Sullivan cautioned that the ReWalk devices aren't appropriate for everyone using a wheelchair. So far, the FDA has only approved them for people with spinal cord injuries that have caused lower-body paralysis. The company is now developing a new design for patients with quadriplegia who are unable to hold crutches. That would be a particularly significant milestone for the company since its founder, Amit Goffer, is a quadriplegic whose own life experiences led him to invent the ReWalk device.
The company is also planning to seek regulatory approval for use by people with other diagnoses such as multiple sclerosis, stroke and cerebral palsy.
Taylor said that even without official approval, rehab centers can use the devices for those other conditions.
“A lot of the rehab centers we've talked to have said they want to use it for an array of things,” he said. “They'll use it how they see fit. They don't have to follow the label.”
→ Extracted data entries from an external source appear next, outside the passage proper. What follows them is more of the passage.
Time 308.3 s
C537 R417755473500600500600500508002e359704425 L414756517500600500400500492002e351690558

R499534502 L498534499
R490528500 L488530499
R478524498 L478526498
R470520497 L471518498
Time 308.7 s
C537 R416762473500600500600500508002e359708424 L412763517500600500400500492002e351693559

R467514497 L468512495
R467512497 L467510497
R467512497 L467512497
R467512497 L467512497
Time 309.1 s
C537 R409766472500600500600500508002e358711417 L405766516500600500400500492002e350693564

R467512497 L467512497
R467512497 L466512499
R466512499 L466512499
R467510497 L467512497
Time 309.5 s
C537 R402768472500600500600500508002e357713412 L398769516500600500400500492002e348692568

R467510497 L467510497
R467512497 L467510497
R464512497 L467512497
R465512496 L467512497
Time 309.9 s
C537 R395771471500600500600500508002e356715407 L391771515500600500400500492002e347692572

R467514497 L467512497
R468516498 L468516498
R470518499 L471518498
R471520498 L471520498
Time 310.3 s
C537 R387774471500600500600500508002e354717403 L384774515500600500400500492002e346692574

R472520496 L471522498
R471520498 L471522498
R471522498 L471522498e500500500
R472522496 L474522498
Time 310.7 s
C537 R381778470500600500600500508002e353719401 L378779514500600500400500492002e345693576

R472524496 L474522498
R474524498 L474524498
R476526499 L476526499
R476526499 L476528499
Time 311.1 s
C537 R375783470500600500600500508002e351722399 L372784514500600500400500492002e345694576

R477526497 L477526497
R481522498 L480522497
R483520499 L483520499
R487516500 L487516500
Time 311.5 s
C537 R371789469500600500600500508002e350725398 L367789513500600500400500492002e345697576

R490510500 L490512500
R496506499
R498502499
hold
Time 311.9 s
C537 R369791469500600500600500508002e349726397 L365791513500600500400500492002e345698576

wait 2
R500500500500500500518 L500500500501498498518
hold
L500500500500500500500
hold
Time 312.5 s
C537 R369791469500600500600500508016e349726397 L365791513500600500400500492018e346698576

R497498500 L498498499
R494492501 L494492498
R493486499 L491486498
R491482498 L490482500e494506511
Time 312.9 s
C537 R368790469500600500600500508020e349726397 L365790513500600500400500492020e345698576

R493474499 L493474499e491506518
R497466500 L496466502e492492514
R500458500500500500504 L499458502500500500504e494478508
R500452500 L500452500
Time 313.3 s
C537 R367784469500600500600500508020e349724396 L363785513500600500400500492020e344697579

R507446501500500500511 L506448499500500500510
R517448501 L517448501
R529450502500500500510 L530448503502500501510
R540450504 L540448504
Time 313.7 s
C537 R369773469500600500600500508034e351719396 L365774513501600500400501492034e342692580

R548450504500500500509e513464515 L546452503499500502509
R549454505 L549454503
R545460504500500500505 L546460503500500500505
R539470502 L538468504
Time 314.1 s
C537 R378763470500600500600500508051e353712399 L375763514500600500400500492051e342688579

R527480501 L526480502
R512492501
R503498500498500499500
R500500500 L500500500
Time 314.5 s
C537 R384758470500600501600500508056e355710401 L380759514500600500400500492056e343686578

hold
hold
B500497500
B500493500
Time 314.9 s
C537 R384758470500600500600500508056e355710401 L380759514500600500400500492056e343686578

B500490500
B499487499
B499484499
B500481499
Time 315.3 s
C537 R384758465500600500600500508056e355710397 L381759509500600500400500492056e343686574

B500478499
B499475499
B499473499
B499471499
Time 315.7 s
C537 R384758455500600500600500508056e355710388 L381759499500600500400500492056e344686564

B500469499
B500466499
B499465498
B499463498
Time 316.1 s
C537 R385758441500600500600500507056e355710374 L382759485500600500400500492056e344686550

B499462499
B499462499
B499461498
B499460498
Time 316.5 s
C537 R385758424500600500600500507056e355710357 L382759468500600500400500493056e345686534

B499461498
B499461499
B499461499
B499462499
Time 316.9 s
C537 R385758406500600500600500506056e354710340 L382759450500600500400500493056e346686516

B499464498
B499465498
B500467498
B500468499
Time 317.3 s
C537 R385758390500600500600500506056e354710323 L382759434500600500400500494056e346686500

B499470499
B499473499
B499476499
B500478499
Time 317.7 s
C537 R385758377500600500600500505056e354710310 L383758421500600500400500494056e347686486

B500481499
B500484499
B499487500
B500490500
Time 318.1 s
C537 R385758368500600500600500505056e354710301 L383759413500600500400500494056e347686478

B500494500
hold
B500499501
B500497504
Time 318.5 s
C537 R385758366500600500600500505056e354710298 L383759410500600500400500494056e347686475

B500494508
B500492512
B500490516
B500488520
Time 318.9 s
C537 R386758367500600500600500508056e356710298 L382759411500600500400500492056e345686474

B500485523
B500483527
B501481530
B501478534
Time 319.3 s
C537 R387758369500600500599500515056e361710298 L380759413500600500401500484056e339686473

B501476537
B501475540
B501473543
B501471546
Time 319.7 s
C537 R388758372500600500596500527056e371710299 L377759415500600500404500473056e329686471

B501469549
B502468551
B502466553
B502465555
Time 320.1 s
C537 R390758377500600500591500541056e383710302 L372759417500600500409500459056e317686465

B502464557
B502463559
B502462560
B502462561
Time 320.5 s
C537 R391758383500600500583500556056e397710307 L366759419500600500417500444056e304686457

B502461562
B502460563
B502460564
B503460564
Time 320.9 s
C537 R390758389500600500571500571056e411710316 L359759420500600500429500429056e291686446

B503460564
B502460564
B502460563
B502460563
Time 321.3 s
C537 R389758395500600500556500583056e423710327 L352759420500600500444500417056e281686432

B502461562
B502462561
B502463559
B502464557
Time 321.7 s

The New York City firm Ark Investment Management estimates there's a potential market of 2.6 million Americans who might be able to use a robotic exoskeleton — with more outside the U.S. — signaling a huge opportunity for ReWalk to grow. The question is whether the company can stay ahead of the competition.
Taylor said ReWalk has distinguished itself by getting the first FDA approval, which is likely to lead to more adoption in the short term. Another advantage for the company is its patented “tilt sensor” technology, which lets users guide the machines with natural body movements rather than with a joystick, as some competing products require.
“It is sort of a more natural way to do it,” Taylor said.
He said users are likely to prefer the experience with the ReWalk device, and there may also be health benefits associated with the more natural walking style the product allows.
David Conway, a robotics analyst with ARK Investment Management, said it's hard to predict the future for companies like ReWalk because the market for exoskeletons is so new, and bound to change in coming years. As insurers begin to cover the products, he said, more will be produced, driving the prices down. ARK projects that the per-unit cost of the devices will drop from $70,000 to $40,000 by 2020, then to $10,000 — comparable to the current price of a high-end wheelchair — by 2030. By then, the firm suggests, about 1.3 million medical exoskeletons could be sold, representing half the market.
There's no certainty that ReWalk will be the company to provide the best and most cost-effective product in the long term, Conway said. ReWalk noted in its IPO prospectus that it has a number of competitors, including Ekso Bionics, Rex Bionics, Cyberdyne and Parker Hannifin, and Conway said more players will undoubtedly enter the market as it heats up.
“The potential market is huge, but currently it's very, very small,” he said. “In five years, who knows what we'll see.”
For the MetroWest area, though, there's good reason to be excited about ReWalk, at least for the moment, and perhaps many years to come. The company has 10 employees at its Marlborough office, a second-floor suite at 33 Locke St., and about 60 more in Israel and Germany. It's now adding positions in fields that include administration and finance in Marlborough, and Taylor said he expects the growth to continue.
“Certainly they're going to hire a lot more people before they fire anybody,” he said. “I would be really excited if they chose my town as their headquarters, because they're really cutting-edge. They're really moving quickly.”